Ratshack Reverb 3 is an analog delay plugin by Audio Damage for macOS, Windows, Linux, and iOS. It models the Realistic Electronic Reverb — a consumer-grade bucket-brigade analog delay sold by Radio Shack in the late 1970s and early 1980s. Despite the "Reverb" in the name, the original was always a delay, and we have reproduced its full character, including the pitch-shift you get when sweeping delay time and the input-stage distortion you can dial in by routing a line signal into the mic input. Stereo, with independent Left and Right delay times and a Link switch for the original mono behavior. Available as VST3, AU, AAX, and CLAP for desktop, and AUv3 for iPhone and iPad. Priced at $19 USD with no DRM, no subscription, and a perpetual license.
Fully functional demo. 20-minute session timer, save disabled.
What hardware unit does Ratshack Reverb 3 emulate?
The Realistic Electronic Reverb, sold by Radio Shack starting in the late 1970s. Despite the "Reverb" in the name, the unit was always a bucket-brigade analog delay, not a reverb. It was inexpensive, ubiquitous in basements and project studios for decades, and developed a cult following for its specific sound. RR3 models that sound — the BBD delay line, the input-stage overdrive, and the pitch-shift on delay-time changes.
Why does the pitch change when I sweep the delay-time knob?
That is the bucket-brigade behavior, faithfully modeled. BBD chips clock samples through a chain of capacitor stages; changing the clock rate to change the delay time also changes the pitch of the signal on the way through. We modeled this because it is part of what the unit sounds like. To avoid the pitch artifact, set the delay time before playing, or automate the knob smoothly.

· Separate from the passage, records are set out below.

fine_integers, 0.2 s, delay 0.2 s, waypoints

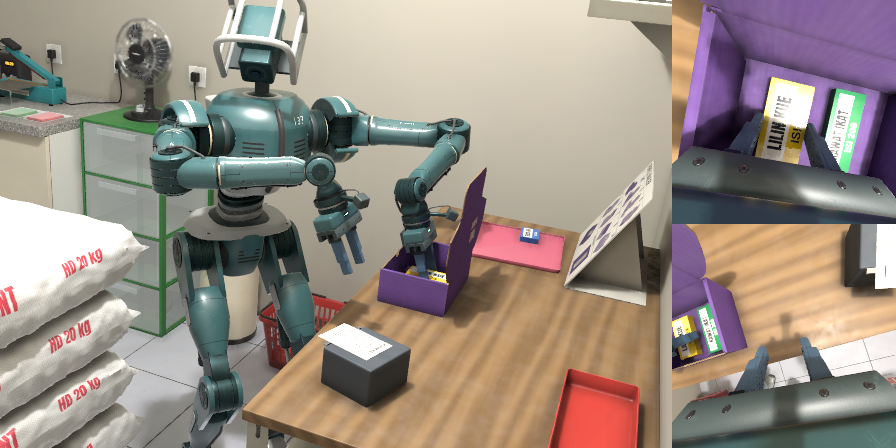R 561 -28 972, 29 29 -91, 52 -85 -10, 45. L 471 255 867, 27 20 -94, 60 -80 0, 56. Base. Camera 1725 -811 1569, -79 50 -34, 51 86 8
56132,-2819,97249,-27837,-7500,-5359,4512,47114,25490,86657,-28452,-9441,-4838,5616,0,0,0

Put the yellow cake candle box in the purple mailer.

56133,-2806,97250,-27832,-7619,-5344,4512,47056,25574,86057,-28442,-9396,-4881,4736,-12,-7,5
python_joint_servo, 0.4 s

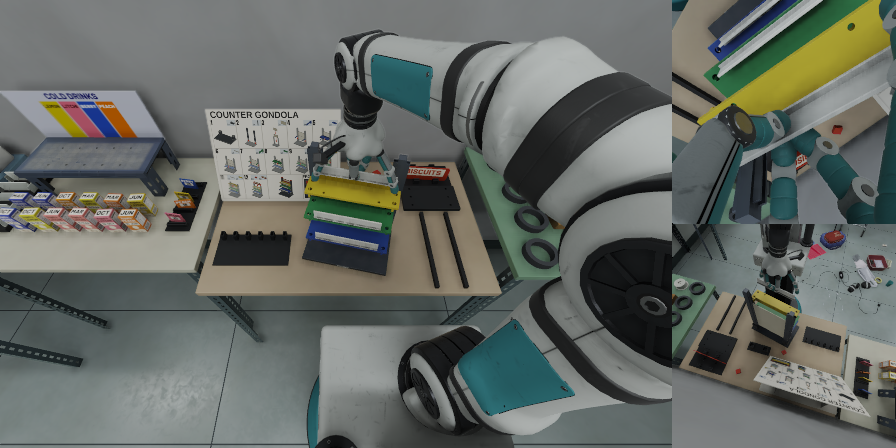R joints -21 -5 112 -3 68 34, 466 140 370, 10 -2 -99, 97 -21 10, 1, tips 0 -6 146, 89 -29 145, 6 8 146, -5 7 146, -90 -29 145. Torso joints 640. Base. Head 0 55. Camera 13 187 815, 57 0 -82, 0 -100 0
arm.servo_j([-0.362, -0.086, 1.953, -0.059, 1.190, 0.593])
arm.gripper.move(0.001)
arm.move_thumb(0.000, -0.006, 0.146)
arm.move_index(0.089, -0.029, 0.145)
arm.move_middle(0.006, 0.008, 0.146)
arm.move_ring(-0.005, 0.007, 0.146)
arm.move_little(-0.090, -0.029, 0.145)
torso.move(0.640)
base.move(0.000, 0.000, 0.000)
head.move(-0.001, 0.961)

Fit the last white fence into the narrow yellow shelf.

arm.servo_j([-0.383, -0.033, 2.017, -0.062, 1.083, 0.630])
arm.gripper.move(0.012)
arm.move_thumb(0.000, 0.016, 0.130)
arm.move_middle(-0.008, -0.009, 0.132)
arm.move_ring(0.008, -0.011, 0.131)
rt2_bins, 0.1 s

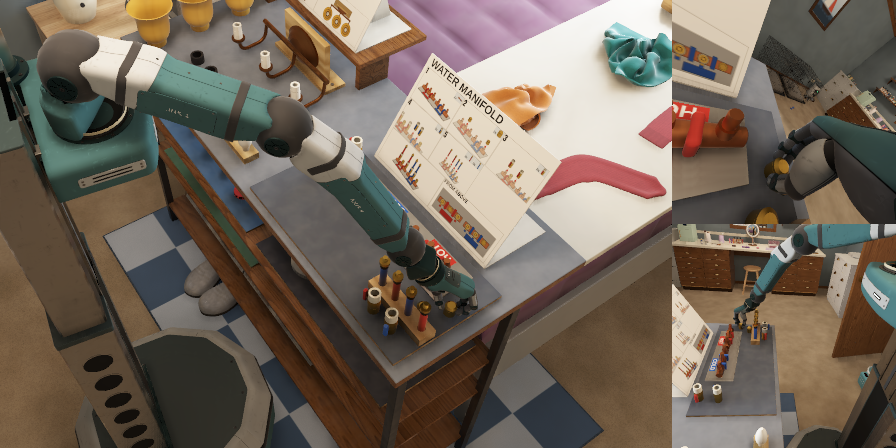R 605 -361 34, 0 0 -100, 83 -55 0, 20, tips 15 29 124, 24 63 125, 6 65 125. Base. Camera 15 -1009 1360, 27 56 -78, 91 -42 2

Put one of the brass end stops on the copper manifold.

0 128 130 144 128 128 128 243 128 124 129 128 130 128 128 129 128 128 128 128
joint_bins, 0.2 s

What does the Mic switch do?
It drives the input stage harder, replicating the overdrive you get on the original hardware by routing a line-level signal into the unit's mic input. Mic off is clean. Mic on is the saturated, distorted character that owners of the original used as a feature rather than a bug.
Does Ratshack Reverb 3 work on Linux?
Yes. Ratshack Reverb 3 is available as CLAP and VST3 for Ubuntu 18 and later. macOS, iOS, and Windows builds are also available. All Audio Damage plugins are released for Linux alongside macOS, iOS, and Windows.
What plugin formats does Ratshack Reverb 3 support?
CLAP, VST3, and AAX on Windows 8.1 or newer. CLAP, VST3, AAX, and AudioUnit on Intel and Apple Silicon macOS 10.12 or newer. CLAP and VST3 on Ubuntu 18 or later. AUv3 on iOS 12 or later. All desktop builds are 64-bit.
How is Ratshack Reverb 3 different from Audio Damage Dubstation 2?
Both are bucket-brigade analog delay emulations, but they model different machines for different jobs. Ratshack Reverb 3 is a faithful model of one specific consumer unit — the Realistic Electronic Reverb — with its quirks intact and a compact control set that matches the original. Dubstation 2 is a more generalized analog delay with extended controls (tempo sync, ducker, filter, tape mode) for use as a flexible studio delay. Different machines, different intended uses. Many of our customers own both.
Does Ratshack Reverb 3 use copy protection, require a subscription, or need iLok?
No. Like all Audio Damage products, Ratshack Reverb 3 uses no copy protection of any kind. You can install your purchase on every machine you own. It is a perpetual license, not a subscription, and there is no online activation requirement after install.